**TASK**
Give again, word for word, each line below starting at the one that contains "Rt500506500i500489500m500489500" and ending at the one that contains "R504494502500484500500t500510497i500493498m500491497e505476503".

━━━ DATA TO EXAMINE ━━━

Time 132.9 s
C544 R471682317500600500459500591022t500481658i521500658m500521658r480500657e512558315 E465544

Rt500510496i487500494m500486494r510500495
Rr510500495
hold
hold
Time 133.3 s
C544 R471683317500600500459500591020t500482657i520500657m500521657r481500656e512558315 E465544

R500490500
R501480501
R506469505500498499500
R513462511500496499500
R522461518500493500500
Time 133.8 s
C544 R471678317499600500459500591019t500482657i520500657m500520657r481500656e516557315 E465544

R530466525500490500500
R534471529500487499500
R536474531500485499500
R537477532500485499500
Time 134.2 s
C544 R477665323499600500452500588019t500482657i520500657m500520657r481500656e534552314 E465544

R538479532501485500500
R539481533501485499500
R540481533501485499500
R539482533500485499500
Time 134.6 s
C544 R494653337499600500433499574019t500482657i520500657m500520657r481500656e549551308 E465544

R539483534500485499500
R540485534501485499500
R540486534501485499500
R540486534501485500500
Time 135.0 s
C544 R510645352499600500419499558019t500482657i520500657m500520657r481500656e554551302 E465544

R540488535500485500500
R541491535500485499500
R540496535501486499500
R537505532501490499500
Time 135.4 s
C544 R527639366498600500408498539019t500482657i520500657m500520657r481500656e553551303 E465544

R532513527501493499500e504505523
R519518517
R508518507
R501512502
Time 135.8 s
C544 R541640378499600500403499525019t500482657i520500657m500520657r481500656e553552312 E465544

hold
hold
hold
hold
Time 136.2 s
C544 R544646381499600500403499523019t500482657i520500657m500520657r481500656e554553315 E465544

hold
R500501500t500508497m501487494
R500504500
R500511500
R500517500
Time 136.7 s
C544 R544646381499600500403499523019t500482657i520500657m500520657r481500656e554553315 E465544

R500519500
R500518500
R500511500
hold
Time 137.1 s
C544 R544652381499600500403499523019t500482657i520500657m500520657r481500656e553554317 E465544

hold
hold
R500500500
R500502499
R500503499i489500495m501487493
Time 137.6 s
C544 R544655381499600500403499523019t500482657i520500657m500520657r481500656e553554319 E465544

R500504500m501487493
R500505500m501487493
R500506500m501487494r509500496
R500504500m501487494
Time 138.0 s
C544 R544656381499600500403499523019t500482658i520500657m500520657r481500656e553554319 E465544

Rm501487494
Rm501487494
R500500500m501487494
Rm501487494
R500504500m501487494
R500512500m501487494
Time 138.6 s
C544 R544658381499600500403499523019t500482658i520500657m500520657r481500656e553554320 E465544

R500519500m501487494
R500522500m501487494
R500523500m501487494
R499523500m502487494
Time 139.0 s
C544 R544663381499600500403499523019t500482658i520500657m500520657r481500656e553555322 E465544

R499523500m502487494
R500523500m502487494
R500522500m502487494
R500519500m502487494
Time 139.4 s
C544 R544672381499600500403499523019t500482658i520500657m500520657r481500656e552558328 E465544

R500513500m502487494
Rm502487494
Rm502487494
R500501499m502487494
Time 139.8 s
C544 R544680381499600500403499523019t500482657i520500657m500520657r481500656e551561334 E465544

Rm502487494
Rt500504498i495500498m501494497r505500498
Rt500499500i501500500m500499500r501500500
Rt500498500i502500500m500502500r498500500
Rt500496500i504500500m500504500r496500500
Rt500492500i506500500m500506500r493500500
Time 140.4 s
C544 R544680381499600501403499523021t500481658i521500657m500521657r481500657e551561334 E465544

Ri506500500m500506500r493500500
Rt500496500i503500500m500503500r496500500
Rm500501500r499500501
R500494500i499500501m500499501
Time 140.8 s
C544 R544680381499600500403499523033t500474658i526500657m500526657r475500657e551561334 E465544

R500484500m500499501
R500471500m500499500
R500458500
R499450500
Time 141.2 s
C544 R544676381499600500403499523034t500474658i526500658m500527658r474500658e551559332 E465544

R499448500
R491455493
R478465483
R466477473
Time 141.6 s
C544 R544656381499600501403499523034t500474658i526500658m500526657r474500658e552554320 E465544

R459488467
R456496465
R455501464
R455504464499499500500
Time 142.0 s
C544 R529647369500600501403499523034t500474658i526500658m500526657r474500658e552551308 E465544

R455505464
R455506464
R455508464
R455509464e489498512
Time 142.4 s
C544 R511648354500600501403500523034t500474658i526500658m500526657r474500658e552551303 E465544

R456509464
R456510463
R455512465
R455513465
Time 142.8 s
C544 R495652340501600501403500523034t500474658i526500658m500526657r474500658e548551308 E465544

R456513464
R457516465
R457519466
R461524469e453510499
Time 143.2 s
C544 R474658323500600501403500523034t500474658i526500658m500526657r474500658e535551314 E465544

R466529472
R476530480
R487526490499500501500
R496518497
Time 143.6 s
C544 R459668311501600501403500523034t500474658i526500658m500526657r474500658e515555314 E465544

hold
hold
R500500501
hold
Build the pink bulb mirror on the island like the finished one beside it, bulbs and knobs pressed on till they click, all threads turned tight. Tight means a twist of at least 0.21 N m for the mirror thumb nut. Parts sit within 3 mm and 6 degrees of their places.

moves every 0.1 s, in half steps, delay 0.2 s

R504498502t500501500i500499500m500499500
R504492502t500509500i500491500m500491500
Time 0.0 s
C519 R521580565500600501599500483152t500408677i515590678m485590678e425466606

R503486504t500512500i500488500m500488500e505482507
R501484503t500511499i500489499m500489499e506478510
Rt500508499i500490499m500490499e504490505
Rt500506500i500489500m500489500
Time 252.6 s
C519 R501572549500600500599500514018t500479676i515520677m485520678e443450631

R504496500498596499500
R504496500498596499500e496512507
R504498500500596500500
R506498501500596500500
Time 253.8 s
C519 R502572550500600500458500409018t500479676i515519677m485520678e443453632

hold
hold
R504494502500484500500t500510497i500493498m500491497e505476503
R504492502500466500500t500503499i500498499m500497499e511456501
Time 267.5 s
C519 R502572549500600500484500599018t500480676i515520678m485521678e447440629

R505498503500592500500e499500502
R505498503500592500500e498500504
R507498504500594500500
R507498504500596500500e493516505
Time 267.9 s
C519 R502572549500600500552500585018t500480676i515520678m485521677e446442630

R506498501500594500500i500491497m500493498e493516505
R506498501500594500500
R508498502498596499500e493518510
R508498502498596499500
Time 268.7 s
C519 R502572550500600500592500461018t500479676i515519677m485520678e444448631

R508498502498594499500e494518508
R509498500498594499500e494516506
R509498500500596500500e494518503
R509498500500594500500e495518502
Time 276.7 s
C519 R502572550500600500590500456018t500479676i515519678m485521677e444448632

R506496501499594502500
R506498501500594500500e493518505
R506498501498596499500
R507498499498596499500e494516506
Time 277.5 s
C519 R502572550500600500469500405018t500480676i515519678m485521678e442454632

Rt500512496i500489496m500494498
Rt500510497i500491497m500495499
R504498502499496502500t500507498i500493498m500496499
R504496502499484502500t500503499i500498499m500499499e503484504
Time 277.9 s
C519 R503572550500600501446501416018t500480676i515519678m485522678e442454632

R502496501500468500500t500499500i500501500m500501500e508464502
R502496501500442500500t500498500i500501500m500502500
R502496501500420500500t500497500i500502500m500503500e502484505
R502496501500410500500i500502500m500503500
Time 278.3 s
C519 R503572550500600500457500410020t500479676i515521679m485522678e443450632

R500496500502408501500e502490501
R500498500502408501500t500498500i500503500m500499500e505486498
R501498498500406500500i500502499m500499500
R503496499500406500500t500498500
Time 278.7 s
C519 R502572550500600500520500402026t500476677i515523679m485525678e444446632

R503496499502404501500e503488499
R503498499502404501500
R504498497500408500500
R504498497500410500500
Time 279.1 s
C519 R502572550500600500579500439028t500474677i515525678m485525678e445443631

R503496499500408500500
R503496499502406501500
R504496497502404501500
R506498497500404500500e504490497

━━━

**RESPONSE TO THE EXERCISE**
Rt500506500i500489500m500489500
Time 252.6 s
C519 R501572549500600500599500514018t500479676i515520677m485520678e443450631

R504496500498596499500
R504496500498596499500e496512507
R504498500500596500500
R506498501500596500500
Time 253.8 s
C519 R502572550500600500458500409018t500479676i515519677m485520678e443453632

hold
hold
R504494502500484500500t500510497i500493498m500491497e505476503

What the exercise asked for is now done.